Pregnant RN in acute psych setting...staying on the job?

Specialties Psychiatric

Published

Specializes in psych.

I'm about 10 weeks pregnant with my 1st. This hasn't been what I believe people call "an easy pregnancy". I am seriously considering quitting or something, because my current job( but it may just be working as an RN) and being pregnant don't seem to be compatible and I need a little perspective from other psych nurses that have been pregnant while on the job.

I started having morniong sickness since I found out at week 5 and each day is worse than the last. I have the undercurrent of nausea all the time, but I usually don't get enough notice to actually make it to the bathroom (or pull off the road for that matter) to throw up. I only been working Per diem according to my contract lately( 6 shifts/month, 2 have to be night and/or weekend), but between rounds or med chasing (cause it's more about chasing the patient down to give them meds then "passing" them to them) I am so exhausted at the end of the shift that it sets off my morning sickness. I haven't worked a shift in weeks in which I didn't promptly throw up afterward (I can't even make the 2 mintue drive home before up-chucking) and it usually leaves me doubly sick the day after. Even if I don't do anything, but sit in my bathrobe I still end up being sick at least once, usually twice.

It might not be so bad if my hospital were what usually comes to mind when you think of a hospital- clean and brightly lit with clean easy-to-access bathrooms all of which are thoroughly cleaned on a daily basis. My hospital looks like it was pulled out of the 3rd world. It's so DIRTY, smelly and gross and I am honestly shocked we haven't been fined over it. The carpets are stained black and haven't been replaced in 30+ years (plus who has carpet in an inpatient acute psych setting?) There is one common bathroom in public areas for each unit and it's always under lock and key (lest a patient get into trouble or something worse in their). The patient bathrooms are beyond gross! They only get cleaned when a patient makes a big deal about it or does something outragously gross in there. There are splatters of bodily fluid in common areas that I have looked at for months (actually it was almost a year when the hall was finally repainted). Also the patients tend to smell terrible and so far are a quick trigger for the mroning sickness. And don't even get me started on the dust with our acient ventilation system and the pregnancy rhinitis with post nasal drip that triggers my gag reflex.

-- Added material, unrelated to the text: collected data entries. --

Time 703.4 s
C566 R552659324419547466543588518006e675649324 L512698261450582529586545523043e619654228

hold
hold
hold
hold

There's no real expectation on acuity anymore. Because we are not a medical hospital, we have limits (theoretically) to the type of medical acuity we are allowed to process. We didn't use to accept pregnant patients, catheters of any kind (IV, indwelling, etc), medically unstable, level 2 and 3 sex offenders, misdemeanor or worse criminals, or the non-ambulatory. All of which we have had in the past 9 months. The staffing and acuity have gotten so bad that, prior to becoming pregnant, I had reached the mindset that any given night I might walk in and have to say, "nope, just not doing it...I quit".

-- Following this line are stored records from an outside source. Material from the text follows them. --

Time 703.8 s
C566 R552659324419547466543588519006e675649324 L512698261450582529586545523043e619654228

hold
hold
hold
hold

Now impending motherhood doing what it does, I don't want to quit if I'm just being a wuss. I've got a baby to help provide for (my husband works and does well enough so that I am able to work per diem), so I'm just having a hard time telling if I'm being spoiled or if my facility is just too intense for me right now. I realize that I'm in my 1st trimester and this could all end in few weeks, but I'm feeling pretty lame because I'm the most recent of about 10-15 women to be pregnant at my hospital this year. All but the last 3 had easy pregnancies- one got into car accident causing preterm labor then strep, another (a nurse manager) had kidney stones while on the floor and preterm labor, another (also a nurse manager) got put on bed rest for undisclosed complications.